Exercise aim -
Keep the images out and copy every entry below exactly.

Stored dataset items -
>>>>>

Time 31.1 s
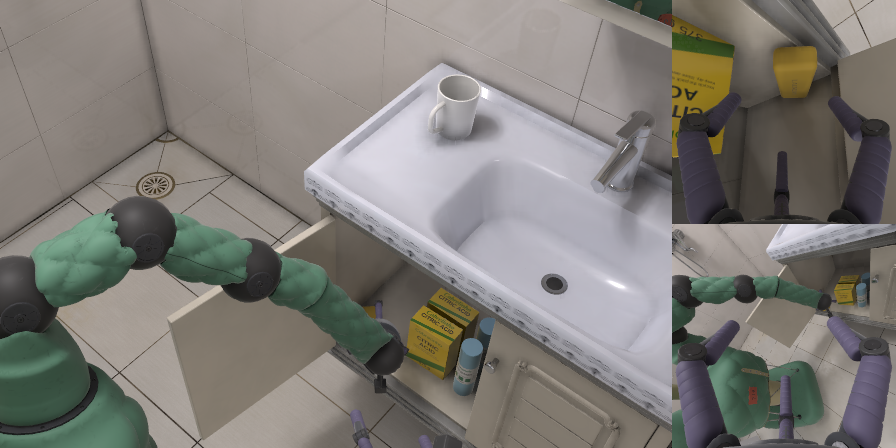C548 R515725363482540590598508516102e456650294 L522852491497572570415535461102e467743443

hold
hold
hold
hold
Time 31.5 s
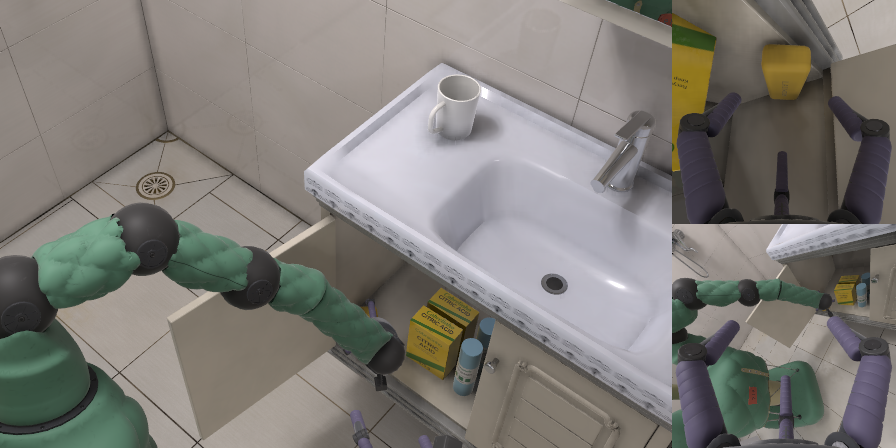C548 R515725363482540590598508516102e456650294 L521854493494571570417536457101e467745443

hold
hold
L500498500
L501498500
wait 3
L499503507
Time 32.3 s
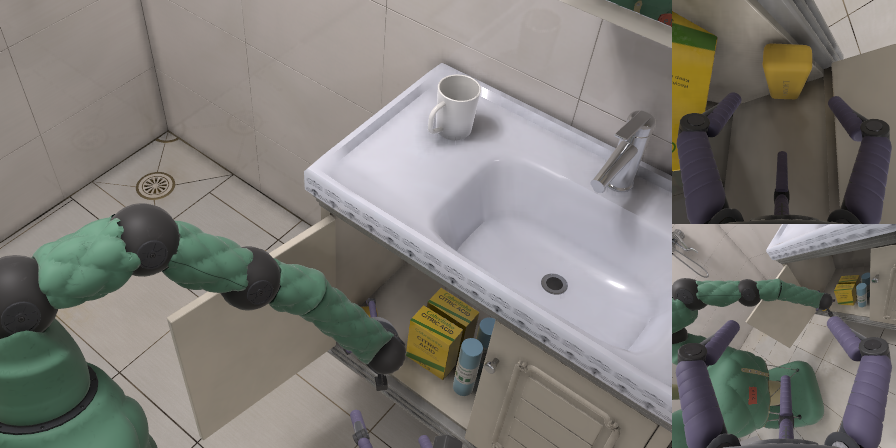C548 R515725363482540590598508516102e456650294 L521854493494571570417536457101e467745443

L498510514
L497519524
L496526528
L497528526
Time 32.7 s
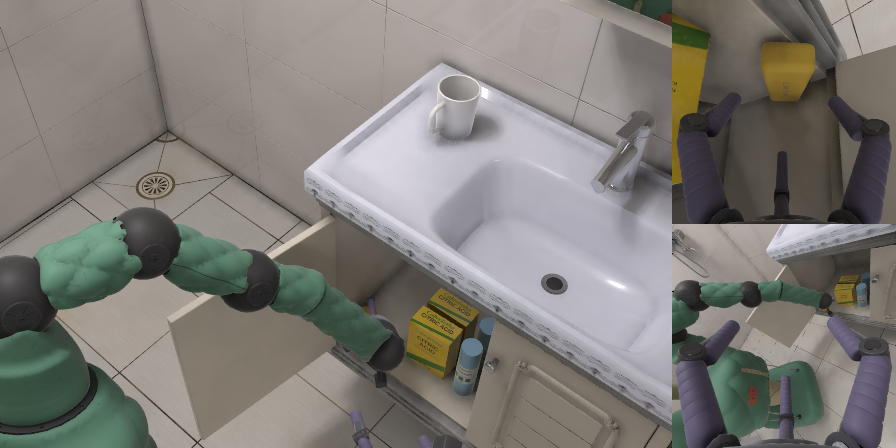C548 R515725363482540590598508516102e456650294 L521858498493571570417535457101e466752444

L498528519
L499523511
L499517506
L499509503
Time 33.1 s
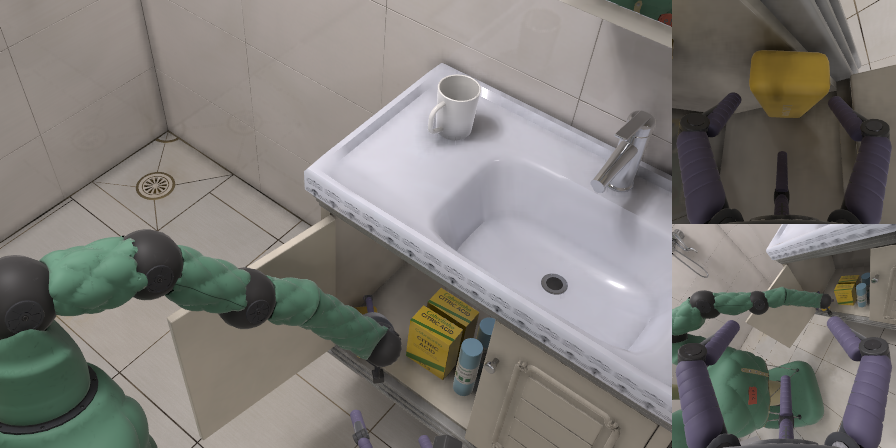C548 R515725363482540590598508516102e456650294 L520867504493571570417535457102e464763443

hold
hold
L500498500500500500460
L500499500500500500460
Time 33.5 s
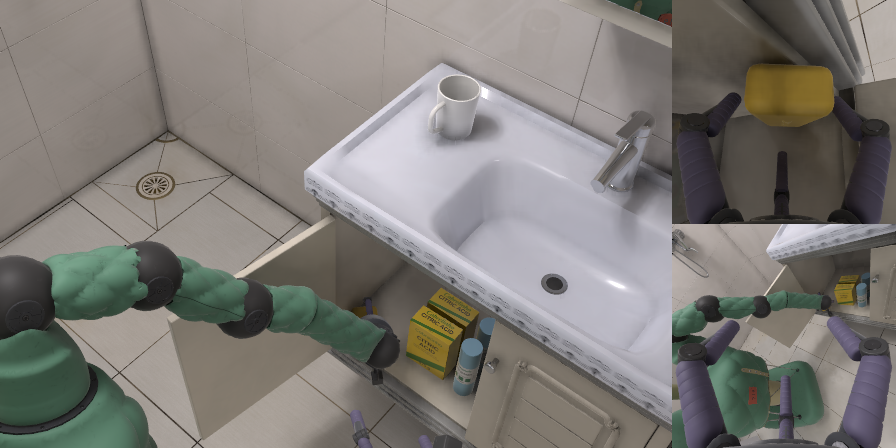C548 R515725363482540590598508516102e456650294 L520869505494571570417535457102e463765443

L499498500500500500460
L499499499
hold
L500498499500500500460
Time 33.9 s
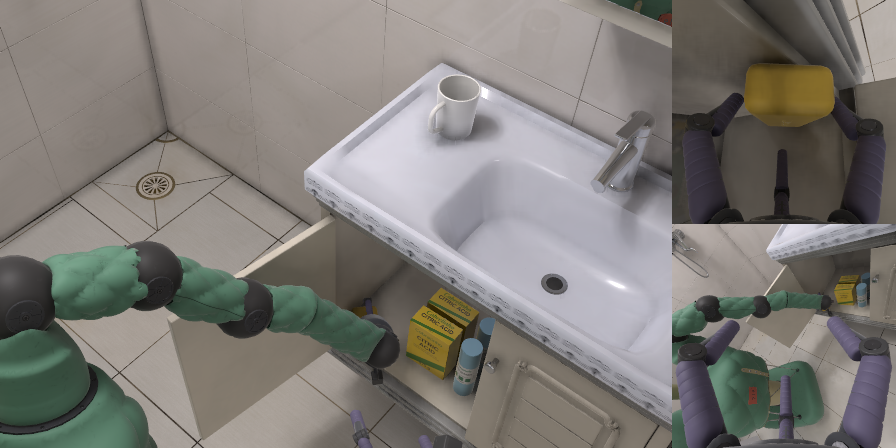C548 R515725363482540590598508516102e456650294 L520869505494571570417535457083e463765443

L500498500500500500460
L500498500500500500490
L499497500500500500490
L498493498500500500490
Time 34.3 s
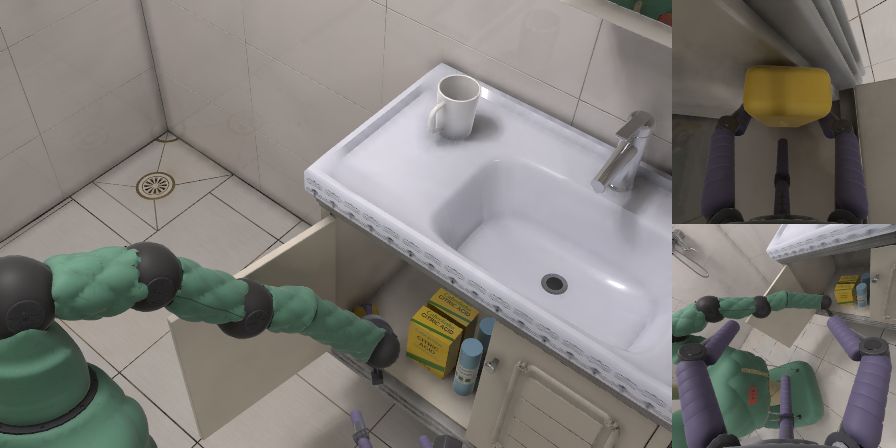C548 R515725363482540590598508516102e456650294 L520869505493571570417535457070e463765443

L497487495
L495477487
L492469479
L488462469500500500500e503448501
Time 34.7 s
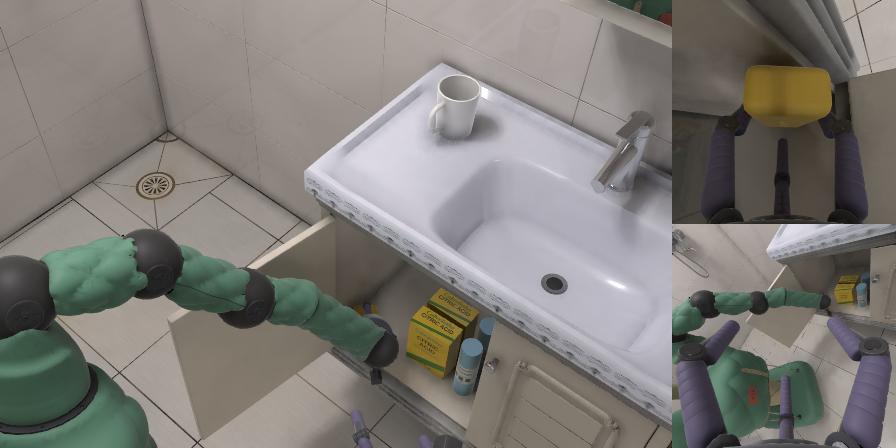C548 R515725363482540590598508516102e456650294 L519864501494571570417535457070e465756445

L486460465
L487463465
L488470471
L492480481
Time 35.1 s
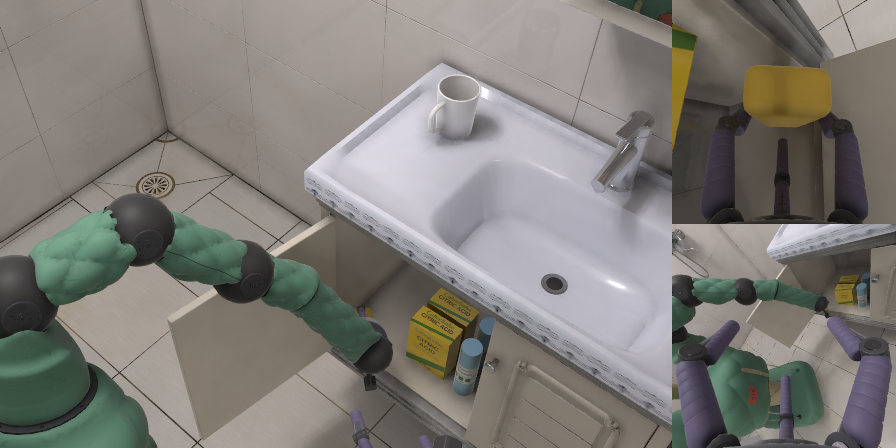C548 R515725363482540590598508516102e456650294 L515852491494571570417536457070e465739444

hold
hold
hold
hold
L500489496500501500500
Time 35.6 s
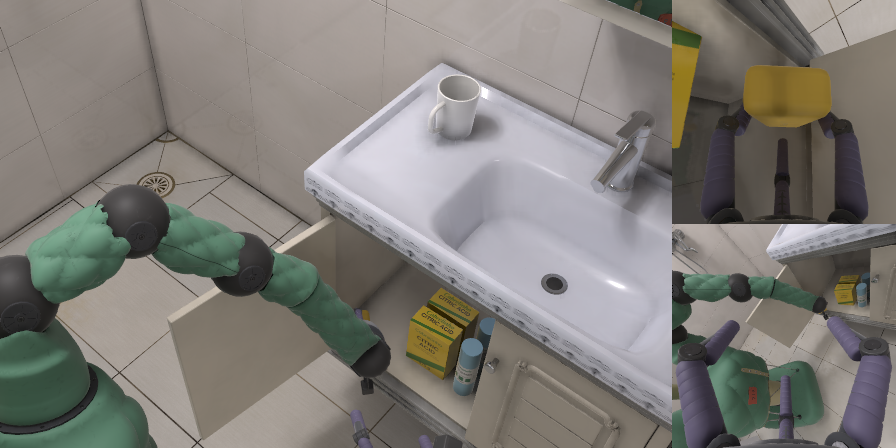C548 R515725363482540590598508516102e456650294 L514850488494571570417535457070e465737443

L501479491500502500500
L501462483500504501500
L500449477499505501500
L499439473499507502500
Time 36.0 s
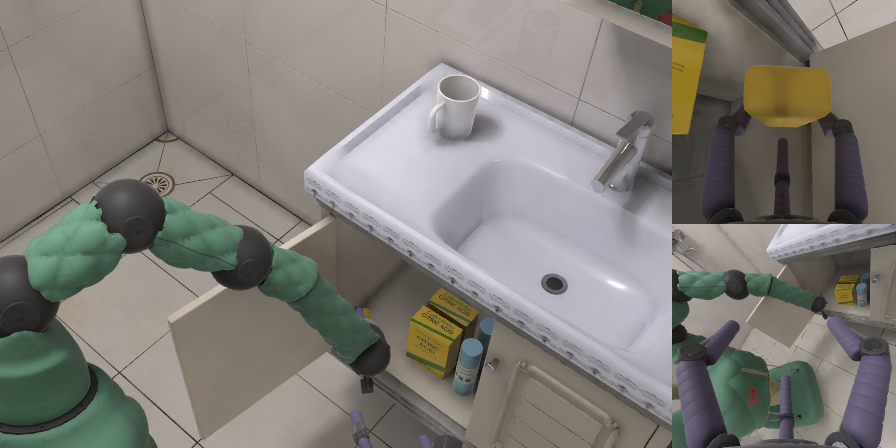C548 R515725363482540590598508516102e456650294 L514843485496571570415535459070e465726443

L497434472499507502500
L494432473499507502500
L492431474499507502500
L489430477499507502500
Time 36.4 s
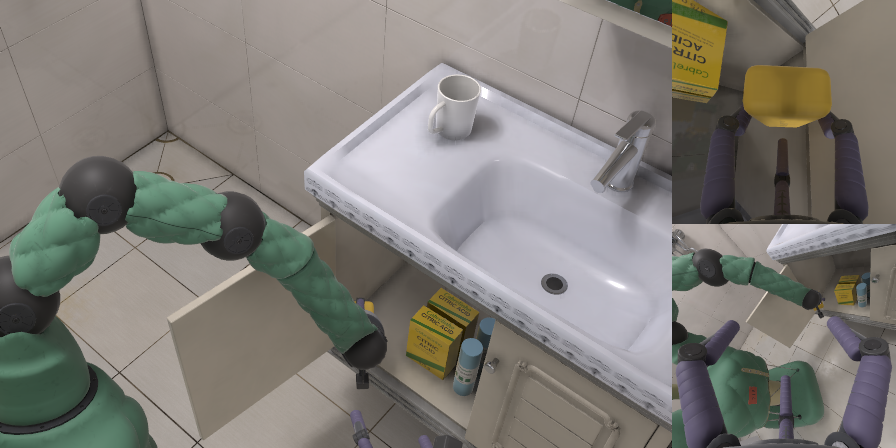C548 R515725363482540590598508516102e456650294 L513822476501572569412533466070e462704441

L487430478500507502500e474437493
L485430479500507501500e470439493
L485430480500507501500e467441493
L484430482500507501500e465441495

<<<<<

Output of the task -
Time 31.1 s
C548 R515725363482540590598508516102e456650294 L522852491497572570415535461102e467743443

hold
hold
hold
hold
Time 31.5 s
C548 R515725363482540590598508516102e456650294 L521854493494571570417536457101e467745443

hold
hold
L500498500
L501498500
wait 3
L499503507
Time 32.3 s
C548 R515725363482540590598508516102e456650294 L521854493494571570417536457101e467745443

L498510514
L497519524
L496526528
L497528526
Time 32.7 s
C548 R515725363482540590598508516102e456650294 L521858498493571570417535457101e466752444

L498528519
L499523511
L499517506
L499509503
Time 33.1 s
C548 R515725363482540590598508516102e456650294 L520867504493571570417535457102e464763443

hold
hold
L500498500500500500460
L500499500500500500460
Time 33.5 s
C548 R515725363482540590598508516102e456650294 L520869505494571570417535457102e463765443

L499498500500500500460
L499499499
hold
L500498499500500500460
Time 33.9 s
C548 R515725363482540590598508516102e456650294 L520869505494571570417535457083e463765443

L500498500500500500460
L500498500500500500490
L499497500500500500490
L498493498500500500490
Time 34.3 s
C548 R515725363482540590598508516102e456650294 L520869505493571570417535457070e463765443

L497487495
L495477487
L492469479
L488462469500500500500e503448501
Time 34.7 s
C548 R515725363482540590598508516102e456650294 L519864501494571570417535457070e465756445

L486460465
L487463465
L488470471
L492480481
Time 35.1 s
C548 R515725363482540590598508516102e456650294 L515852491494571570417536457070e465739444

hold
hold
hold
hold
L500489496500501500500
Time 35.6 s
C548 R515725363482540590598508516102e456650294 L514850488494571570417535457070e465737443

L501479491500502500500
L501462483500504501500
L500449477499505501500
L499439473499507502500
Time 36.0 s
C548 R515725363482540590598508516102e456650294 L514843485496571570415535459070e465726443

L497434472499507502500
L494432473499507502500
L492431474499507502500
L489430477499507502500
Time 36.4 s
C548 R515725363482540590598508516102e456650294 L513822476501572569412533466070e462704441

L487430478500507502500e474437493
L485430479500507501500e470439493
L485430480500507501500e467441493
L484430482500507501500e465441495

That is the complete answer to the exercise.